The Court of Appeal has upheld the privileged nature of material sought to be put in evidence in an employment dispute against the Bank of New Zealand (BNZ).

In Bowen v Bank of New Zealand [2023] NZCA 512, Melissa Bowen complained to the Employment Relations Authority (ERA), alleging that she was unjustifiably dismissed and disadvantaged by the BNZ because she had raised concerns about what she considered was serious wrongdoings by the bank.

Bowen sought to put privileged communications in evidence, including a draft settlement agreement between the parties and a covert recording of a confidential facilitated meeting. The ERA ruled that the material was privileged and inadmissible. The tribunal was not satisfied that there was good reason for admitting any of the disputed material.

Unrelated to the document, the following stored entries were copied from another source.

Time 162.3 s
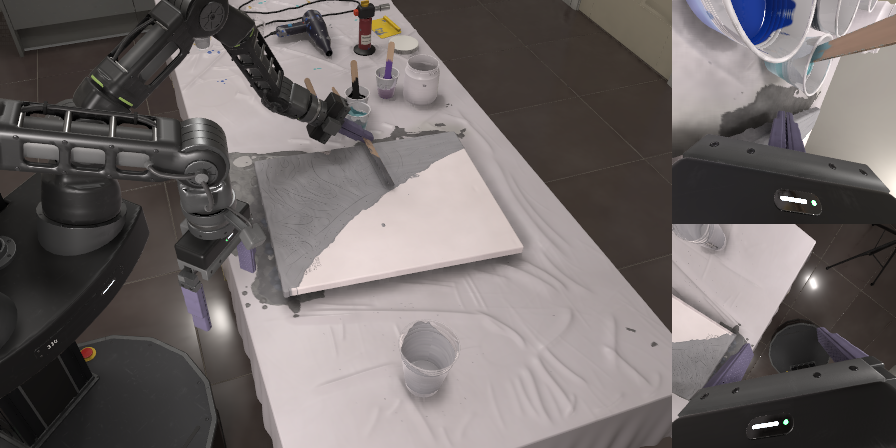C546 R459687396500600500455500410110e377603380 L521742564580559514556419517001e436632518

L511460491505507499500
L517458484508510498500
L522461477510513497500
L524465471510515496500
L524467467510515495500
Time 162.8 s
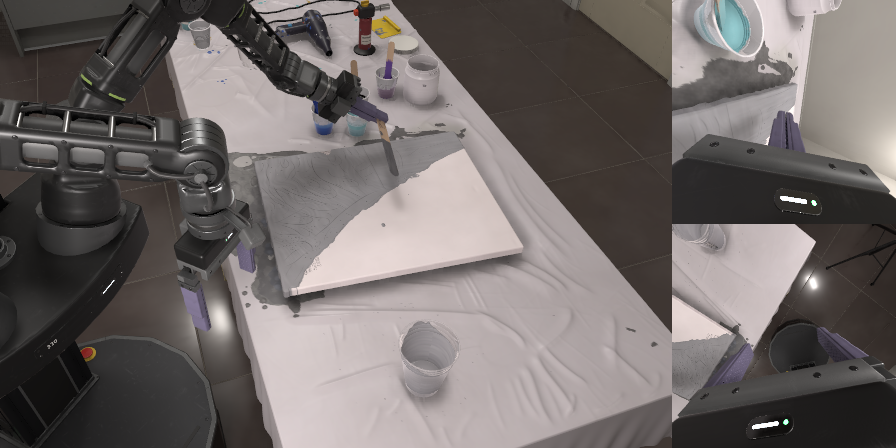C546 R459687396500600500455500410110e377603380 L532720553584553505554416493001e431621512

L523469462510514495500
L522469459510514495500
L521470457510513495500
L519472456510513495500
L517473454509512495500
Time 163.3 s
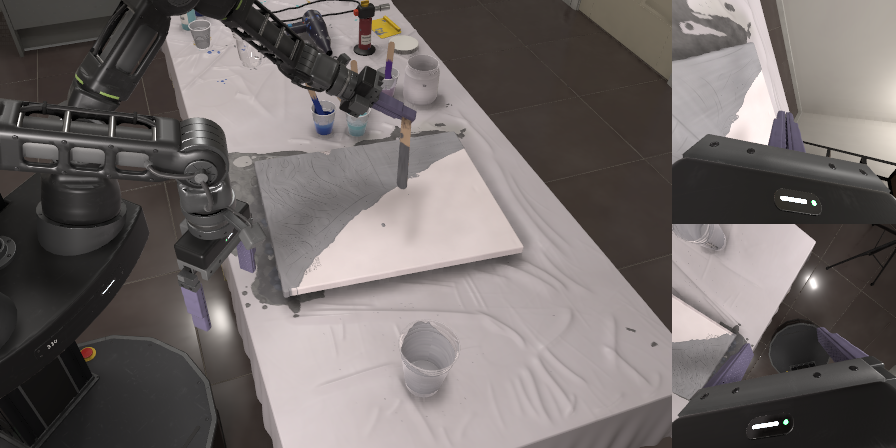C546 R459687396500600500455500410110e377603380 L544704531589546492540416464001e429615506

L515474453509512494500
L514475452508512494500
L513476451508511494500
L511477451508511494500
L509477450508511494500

It was not convinced that the material supported the points that Bowen wanted to make about them or that even if it did, such evidence was material to the substantive dispute.

Bowen then filed an action in the Employment Court challenging the ERA’s determination. BNZ protested the court’s jurisdiction to hear and determine Bowen’s challenge. Before the Employment Court, the issue was whether the ERA’s determination that the disputed material was privileged and inadmissible was a substantive determination or a determination relating to a matter of procedure. If it was a matter of procedure, the Employment Court did not have jurisdiction to hear the challenge.

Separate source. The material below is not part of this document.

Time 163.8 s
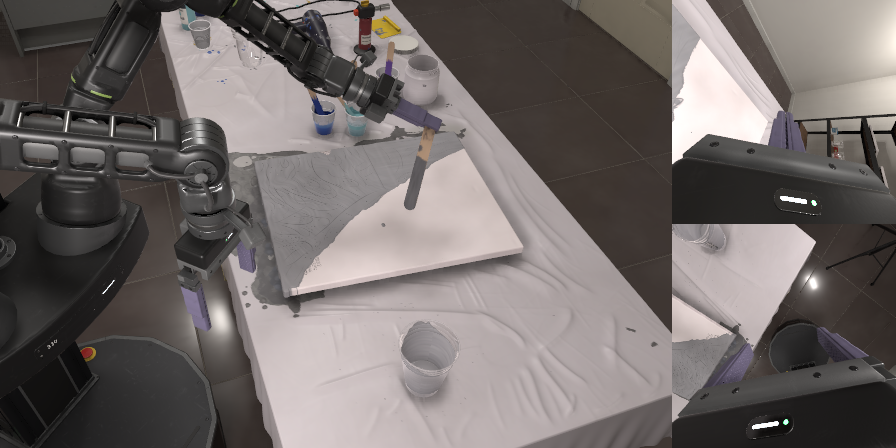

Ultimately, the Employment Court ruled that the ERA’s determination was a matter of procedure as it concerned how the ERA would investigate the dispute before it. The court considered that procedure was a matter for the ERA and observed that, in general, the way the ERA investigates a claim should not be interrupted by challenges at the predetermination stage.

Bowen raised the matter to the Court of Appeal, which ultimately dismissed Bowen’s claim. The appeal court noted that the ERA’s investigative procedures should generally be uninterrupted by challenges.

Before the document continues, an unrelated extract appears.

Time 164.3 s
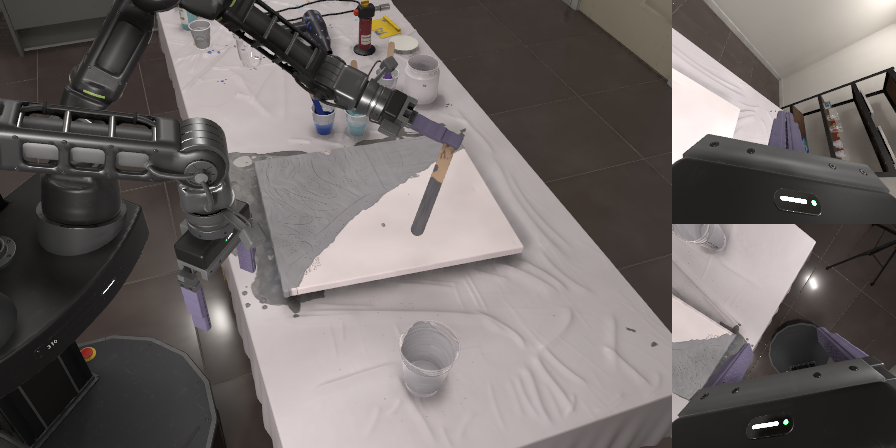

In the circumstances of the case, the appeal court did not consider that the proposed question of law put forward by Bowen was one which, because of its general or public importance or for any other reason, should be submitted to the court for a decision. The court found that the proposed appeal did not raise a novel question that can any longer be said to be of general or public importance.

Furthermore, the court gave weight to the ERA’s view, supported by the Employment Court, that the disputed material was neither relevant nor material to Bowen’s claims against the BNZ. As a result, the court could not conclude that the question she sought to put forward could materially affect her substantive proceeding. Accordingly, the court dismissed Bowen’s application for leave to appeal the Employment court’s ruling.